Materials and Methods
Records and imaging studies of patients with mRCC treated with CN from 2006 to 2015
were included, with tumor volumes measured by a faculty radiologist blinded to clinical
outcomes using Advantage Workstation Volume Share (Ver 4.6, GE, Waukesha, WI).
Results
Complete PT and metastatic tumor volumes were measured for 67 patients. For 15 (22.3%)
patients, 1D volume was within ±10% of the measured 3D volume. In 40 (59.7%) patients,
the 1D calculated PT volume was >10% of the actual 3D volume.
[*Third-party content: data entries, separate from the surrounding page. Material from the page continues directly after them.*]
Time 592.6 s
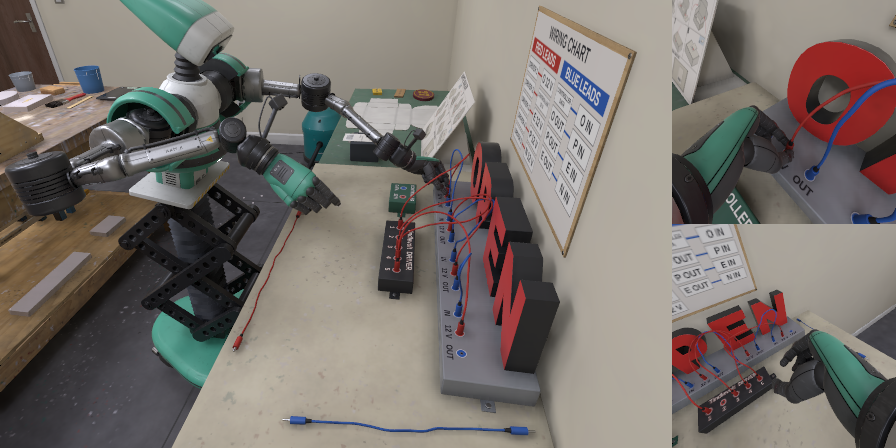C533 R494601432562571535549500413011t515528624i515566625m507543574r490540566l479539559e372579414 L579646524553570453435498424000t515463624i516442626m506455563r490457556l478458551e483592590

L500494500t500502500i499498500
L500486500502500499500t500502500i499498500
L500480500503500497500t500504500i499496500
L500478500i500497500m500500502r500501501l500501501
Fractional percentage of tumor volume (FPTV) removed during CN was calculated using
the formula PT volume/(PT + met volume). FPTV was not associated with OS when analyzed
as a continuous variable.
Patients were divided into 2 groups based on previously published cut point of 90%
FPTV. No differences between cohorts in age, gender, grade, subtype, number of metastatic
sites, performance status, Memorial Sloan Kettering Cancer Center risk group, or International
Metastatic Renal Cell Carcinoma Database Consortium risk group were identified. OS
was not different between cohorts (P = .38).
Conclusion
1D measurements of PT diameter frequently overestimate mRCC PT volume. In patients
with mRCC selected for CN, the ratio of primary to metastatic tumor does not predict
OS.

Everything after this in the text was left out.